— …Он не мог умереть… — вновь повторил Бала. — Почему?..
Вначале Ирин, а потом и все остальные вспомнили о горящем обсидиане и остановили взгляды на нем. Внутренний огонь все так же тлел внутри черного стекла, но уже не мерцал, как должен мерцать на груди у живого человека. Камень словно затаился. Выжидал…
Жуткая догадка зародилась у каждого…
— Что ты говорил про камень, Ирин? — осторожно спросил Милиан. — Тогда, в «Приюте у Озера»…
— Только то, что слышал, — бесстрастно ответил тот. — Что он сам выбирает, кто его достоин.
— Может он убить? — Милиан подвел разговор к главному.
Ирин внимательно посмотрел ему в глаза, словно пытаясь увидеть, какие же чувства шевелятся у Ворона под пеленой тумана равнодушия.
— Лайнувер нес его первым.
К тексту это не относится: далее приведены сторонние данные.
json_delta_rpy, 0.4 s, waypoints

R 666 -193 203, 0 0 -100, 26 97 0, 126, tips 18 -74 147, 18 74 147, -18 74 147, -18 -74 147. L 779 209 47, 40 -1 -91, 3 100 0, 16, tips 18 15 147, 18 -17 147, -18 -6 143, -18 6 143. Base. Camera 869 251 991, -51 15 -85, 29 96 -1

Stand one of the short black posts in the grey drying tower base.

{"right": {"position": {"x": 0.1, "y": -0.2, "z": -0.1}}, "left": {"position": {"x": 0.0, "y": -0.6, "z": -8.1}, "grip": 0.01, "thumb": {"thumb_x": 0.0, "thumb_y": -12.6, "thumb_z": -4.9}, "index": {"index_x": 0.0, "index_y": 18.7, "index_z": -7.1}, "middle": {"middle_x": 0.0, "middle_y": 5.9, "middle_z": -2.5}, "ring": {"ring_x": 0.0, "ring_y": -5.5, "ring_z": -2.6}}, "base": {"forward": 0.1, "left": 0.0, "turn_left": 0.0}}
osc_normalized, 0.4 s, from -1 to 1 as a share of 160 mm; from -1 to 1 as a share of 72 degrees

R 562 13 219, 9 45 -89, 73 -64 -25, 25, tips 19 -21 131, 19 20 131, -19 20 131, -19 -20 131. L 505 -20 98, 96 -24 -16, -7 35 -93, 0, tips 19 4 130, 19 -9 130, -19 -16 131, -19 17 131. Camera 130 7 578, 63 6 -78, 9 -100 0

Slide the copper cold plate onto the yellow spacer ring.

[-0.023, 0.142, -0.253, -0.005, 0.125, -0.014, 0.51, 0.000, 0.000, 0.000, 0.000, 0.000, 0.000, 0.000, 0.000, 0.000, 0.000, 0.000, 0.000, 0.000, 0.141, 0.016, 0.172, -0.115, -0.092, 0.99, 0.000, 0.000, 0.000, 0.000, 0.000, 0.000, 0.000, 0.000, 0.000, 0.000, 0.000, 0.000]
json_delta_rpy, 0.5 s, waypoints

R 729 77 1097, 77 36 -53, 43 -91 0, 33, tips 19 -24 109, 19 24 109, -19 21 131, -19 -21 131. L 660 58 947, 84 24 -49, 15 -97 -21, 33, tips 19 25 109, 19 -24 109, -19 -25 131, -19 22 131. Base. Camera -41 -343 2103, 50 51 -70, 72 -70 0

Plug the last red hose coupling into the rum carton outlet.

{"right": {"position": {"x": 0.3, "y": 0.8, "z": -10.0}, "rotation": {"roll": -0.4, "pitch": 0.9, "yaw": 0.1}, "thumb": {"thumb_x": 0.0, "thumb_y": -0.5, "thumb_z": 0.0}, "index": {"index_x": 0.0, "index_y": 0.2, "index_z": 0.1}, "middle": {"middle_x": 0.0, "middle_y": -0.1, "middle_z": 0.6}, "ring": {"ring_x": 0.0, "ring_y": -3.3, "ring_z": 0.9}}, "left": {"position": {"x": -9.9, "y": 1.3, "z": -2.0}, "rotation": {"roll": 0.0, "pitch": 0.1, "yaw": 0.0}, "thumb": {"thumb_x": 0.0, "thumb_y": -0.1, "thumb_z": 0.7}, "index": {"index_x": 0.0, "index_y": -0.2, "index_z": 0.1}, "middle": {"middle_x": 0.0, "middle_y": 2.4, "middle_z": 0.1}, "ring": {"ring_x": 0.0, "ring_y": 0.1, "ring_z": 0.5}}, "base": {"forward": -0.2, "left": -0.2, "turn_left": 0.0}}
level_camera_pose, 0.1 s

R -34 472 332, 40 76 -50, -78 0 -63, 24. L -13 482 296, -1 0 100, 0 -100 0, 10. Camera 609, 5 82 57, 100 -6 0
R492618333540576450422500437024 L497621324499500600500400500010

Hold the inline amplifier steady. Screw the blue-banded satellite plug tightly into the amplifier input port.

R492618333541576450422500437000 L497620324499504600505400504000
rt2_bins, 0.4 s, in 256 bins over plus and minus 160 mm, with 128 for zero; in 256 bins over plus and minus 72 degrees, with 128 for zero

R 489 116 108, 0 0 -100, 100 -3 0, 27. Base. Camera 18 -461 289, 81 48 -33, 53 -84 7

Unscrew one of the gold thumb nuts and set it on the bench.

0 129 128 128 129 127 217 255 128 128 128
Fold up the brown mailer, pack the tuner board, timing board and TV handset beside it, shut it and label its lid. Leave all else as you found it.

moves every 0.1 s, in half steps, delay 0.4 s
И погиб так нелепо и неожиданно… — продолжил Бала. — Теперь Джуэл, который по всем признакам должен был выжить…
— Харуспексы не убивают, — отрезал Ирин решительно. — Не забивайте голову всякой ерундой. Собирайтесь. Я теперь веду отряд, и мы будем у этого проклятого моря!
Последние слова он произнес мрачно и торжественно и забрал у мертвого горящий обсидиан. Оказавшись на груди Ирина, око войны вновь начало зловеще мерцать. Фатум не ощутил ничего необычного, и это несколько разочаровало его. Тем не менее, он чувствовал себя избранником и был очень горд собой. Горд не меньше, чем если бы победил Джуэла Хака в честном бою.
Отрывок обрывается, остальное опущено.